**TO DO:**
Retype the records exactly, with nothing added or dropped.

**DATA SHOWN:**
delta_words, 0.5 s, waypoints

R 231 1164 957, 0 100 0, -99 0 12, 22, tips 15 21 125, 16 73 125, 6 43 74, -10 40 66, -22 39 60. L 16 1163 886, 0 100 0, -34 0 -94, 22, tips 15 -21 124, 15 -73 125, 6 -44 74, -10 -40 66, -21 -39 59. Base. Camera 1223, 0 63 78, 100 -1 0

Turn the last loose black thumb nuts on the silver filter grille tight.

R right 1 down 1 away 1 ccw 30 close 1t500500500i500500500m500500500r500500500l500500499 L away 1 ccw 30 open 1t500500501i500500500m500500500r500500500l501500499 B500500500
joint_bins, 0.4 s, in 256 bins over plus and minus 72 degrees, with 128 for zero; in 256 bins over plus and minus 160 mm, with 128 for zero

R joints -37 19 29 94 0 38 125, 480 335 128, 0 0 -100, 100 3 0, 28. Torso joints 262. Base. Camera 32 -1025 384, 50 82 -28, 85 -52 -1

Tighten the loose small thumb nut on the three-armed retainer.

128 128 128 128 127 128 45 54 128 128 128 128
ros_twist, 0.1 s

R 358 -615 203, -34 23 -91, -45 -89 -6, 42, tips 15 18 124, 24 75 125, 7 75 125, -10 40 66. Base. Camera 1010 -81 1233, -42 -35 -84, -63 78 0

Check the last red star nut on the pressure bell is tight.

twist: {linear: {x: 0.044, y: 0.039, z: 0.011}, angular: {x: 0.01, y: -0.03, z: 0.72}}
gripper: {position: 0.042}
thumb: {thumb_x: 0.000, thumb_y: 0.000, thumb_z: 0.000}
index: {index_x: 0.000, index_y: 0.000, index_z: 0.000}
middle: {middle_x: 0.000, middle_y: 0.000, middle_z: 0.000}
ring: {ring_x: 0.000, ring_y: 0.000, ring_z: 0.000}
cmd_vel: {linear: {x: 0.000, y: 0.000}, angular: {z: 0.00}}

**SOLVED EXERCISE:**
delta_words, 0.5 s, waypoints

R 231 1164 957, 0 100 0, -99 0 12, 22, tips 15 21 125, 16 73 125, 6 43 74, -10 40 66, -22 39 60. L 16 1163 886, 0 100 0, -34 0 -94, 22, tips 15 -21 124, 15 -73 125, 6 -44 74, -10 -40 66, -21 -39 59. Base. Camera 1223, 0 63 78, 100 -1 0

Turn the last loose black thumb nuts on the silver filter grille tight.

R right 1 down 1 away 1 ccw 30 close 1t500500500i500500500m500500500r500500500l500500499 L away 1 ccw 30 open 1t500500501i500500500m500500500r500500500l501500499 B500500500
joint_bins, 0.4 s, in 256 bins over plus and minus 72 degrees, with 128 for zero; in 256 bins over plus and minus 160 mm, with 128 for zero

R joints -37 19 29 94 0 38 125, 480 335 128, 0 0 -100, 100 3 0, 28. Torso joints 262. Base. Camera 32 -1025 384, 50 82 -28, 85 -52 -1

Tighten the loose small thumb nut on the three-armed retainer.

128 128 128 128 127 128 45 54 128 128 128 128
ros_twist, 0.1 s

R 358 -615 203, -34 23 -91, -45 -89 -6, 42, tips 15 18 124, 24 75 125, 7 75 125, -10 40 66. Base. Camera 1010 -81 1233, -42 -35 -84, -63 78 0

Check the last red star nut on the pressure bell is tight.

twist: {linear: {x: 0.044, y: 0.039, z: 0.011}, angular: {x: 0.01, y: -0.03, z: 0.72}}
gripper: {position: 0.042}
thumb: {thumb_x: 0.000, thumb_y: 0.000, thumb_z: 0.000}
index: {index_x: 0.000, index_y: 0.000, index_z: 0.000}
middle: {middle_x: 0.000, middle_y: 0.000, middle_z: 0.000}
ring: {ring_x: 0.000, ring_y: 0.000, ring_z: 0.000}
cmd_vel: {linear: {x: 0.000, y: 0.000}, angular: {z: 0.00}}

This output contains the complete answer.